Remember Napster ? The workplace versions exist and may be coming soon to a workplace near you. Indeed, the wider conversation about blogs and the workplace is only growing, and acquiring useful examples.
Many forms of “smartware” are also on the runway, getting ready to take off. New tools are absolutely essential to deal with the overload of information that already exists – and grows more daunting with each passing week. This “smartware” will find its way into the workplace.
Smartware will either “dumb things down” (entering information, and the system does the rest), or “smarten things up” (helping people collaborate and create new knowledge).
Many of these tools will add capability and functionality to the continuing need for effective collaboration – and so will make collaboration more and more possible.
More technology-supported collaboration will in turn increase the need for effective leadership and coaching – champion-and-channel will become more necessary than ever. The game will get sharper again.
Adapting to the new tools will require new forms of social interaction in the workplace. As change keeps coming, and work activities become more interdependent, the required adaptation will become more social and cultural in nature.

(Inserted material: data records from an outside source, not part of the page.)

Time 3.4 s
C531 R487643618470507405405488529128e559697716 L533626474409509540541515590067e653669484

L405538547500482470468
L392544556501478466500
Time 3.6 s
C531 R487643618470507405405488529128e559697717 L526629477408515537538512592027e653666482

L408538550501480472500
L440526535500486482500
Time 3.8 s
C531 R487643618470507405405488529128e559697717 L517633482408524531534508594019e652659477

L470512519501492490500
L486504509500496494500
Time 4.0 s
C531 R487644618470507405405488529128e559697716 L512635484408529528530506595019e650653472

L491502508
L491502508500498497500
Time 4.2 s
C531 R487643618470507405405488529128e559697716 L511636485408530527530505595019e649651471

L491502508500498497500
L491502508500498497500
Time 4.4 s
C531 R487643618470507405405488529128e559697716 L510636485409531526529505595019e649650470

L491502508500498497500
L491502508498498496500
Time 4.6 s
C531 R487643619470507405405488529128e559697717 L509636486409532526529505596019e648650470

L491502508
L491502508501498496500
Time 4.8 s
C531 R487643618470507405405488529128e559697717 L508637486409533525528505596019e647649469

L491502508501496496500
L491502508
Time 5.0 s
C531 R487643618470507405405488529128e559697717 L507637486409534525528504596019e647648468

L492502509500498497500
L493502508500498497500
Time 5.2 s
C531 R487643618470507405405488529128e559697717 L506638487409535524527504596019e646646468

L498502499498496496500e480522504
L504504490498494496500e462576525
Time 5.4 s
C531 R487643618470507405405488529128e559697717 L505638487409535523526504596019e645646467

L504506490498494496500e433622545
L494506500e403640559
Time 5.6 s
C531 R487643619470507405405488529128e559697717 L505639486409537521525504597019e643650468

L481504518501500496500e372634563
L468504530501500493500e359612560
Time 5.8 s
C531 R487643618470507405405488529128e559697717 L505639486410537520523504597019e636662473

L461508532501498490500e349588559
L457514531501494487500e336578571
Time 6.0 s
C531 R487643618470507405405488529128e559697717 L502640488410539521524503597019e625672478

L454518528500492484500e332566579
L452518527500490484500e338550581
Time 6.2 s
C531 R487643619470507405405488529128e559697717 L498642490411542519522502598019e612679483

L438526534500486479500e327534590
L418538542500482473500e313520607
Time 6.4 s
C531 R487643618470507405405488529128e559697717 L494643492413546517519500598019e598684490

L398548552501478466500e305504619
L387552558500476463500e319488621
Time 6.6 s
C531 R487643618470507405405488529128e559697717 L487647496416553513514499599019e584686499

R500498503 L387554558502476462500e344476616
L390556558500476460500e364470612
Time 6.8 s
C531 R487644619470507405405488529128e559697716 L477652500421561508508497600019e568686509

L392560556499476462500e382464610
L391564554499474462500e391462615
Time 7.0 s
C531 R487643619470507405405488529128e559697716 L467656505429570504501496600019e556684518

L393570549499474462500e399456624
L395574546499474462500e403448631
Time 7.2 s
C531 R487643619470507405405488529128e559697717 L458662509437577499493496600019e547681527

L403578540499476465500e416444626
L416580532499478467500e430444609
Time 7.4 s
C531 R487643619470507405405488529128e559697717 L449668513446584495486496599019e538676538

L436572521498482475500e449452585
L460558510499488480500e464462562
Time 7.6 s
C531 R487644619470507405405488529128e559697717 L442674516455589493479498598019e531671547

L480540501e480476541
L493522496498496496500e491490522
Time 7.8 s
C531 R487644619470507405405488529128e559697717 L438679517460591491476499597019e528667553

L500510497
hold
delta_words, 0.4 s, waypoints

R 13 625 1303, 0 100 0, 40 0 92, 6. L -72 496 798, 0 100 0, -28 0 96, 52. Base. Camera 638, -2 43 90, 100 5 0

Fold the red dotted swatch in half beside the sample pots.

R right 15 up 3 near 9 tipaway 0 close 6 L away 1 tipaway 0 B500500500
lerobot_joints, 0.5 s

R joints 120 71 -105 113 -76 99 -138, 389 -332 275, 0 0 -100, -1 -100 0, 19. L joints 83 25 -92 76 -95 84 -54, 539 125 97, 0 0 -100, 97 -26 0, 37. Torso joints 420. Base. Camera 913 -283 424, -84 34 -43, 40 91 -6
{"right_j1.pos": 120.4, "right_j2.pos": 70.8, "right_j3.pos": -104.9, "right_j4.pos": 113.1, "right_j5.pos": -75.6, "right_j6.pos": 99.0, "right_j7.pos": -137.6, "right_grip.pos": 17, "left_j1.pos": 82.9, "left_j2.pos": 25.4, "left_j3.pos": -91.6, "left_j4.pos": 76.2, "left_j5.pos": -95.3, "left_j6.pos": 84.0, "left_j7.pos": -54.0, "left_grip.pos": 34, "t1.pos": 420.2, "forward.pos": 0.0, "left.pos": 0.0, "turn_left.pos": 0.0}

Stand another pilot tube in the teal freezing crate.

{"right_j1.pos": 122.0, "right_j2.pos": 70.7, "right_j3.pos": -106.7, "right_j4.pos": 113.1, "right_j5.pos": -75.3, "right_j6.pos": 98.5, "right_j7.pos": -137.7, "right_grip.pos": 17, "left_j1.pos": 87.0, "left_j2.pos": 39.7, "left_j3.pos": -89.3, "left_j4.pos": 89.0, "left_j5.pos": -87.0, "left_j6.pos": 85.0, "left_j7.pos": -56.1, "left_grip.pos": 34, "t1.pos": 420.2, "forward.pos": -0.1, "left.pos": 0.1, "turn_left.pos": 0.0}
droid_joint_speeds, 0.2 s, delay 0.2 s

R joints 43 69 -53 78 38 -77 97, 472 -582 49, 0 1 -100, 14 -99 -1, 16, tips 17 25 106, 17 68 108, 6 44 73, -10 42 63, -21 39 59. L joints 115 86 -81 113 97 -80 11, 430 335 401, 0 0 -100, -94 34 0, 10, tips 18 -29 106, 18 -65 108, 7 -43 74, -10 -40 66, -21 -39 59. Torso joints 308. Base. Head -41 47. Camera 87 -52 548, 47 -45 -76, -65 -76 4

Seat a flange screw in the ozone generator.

9. We’re All In This Together
The interconnected Information Age is showing us that we’re all linked together – and that the whole system matters. Systems thinking is not new .. but the spread of networks makes it effects, impacts and challenges more visible and more immediate.
This applies to organizations, to networks of customers, suppliers, employees and communities, to our societies and to the planet.
New language for this principle is popping up everywhere – knowledge networks, intranets, communities of practice, systems thinking, swarming, social software, social networks, tipping points.
Awareness is the key. Maintain an “open focus”.
Being aware of yourself, others and the effects of your actions and ways of being in relation to others is a fundamental requirement in these conditions.
10. There’s No Going Back to “Normal” – Permanent Whitewater is the New Normal
It’s almost trite to say this – the only constant is change.
However…over the past 15 years or so, there have been enormous amounts of energy spent resisting change – waiting and hoping for things to go back to “normal”.
It won’t happen. It’s useful to acknowledge and accept this, and get started … at learning how to learn, and equipping yourself for constant adaptability.
It’s a good – but not the only – way forward.
At the same time, you won’t survive by trying to make yourself into a chameleon. You can’t be all things to all people.
Connecting to your self – your values, your ways to build and acquire knowledge, and understand and use your intuition – is in my opinion the only way to go.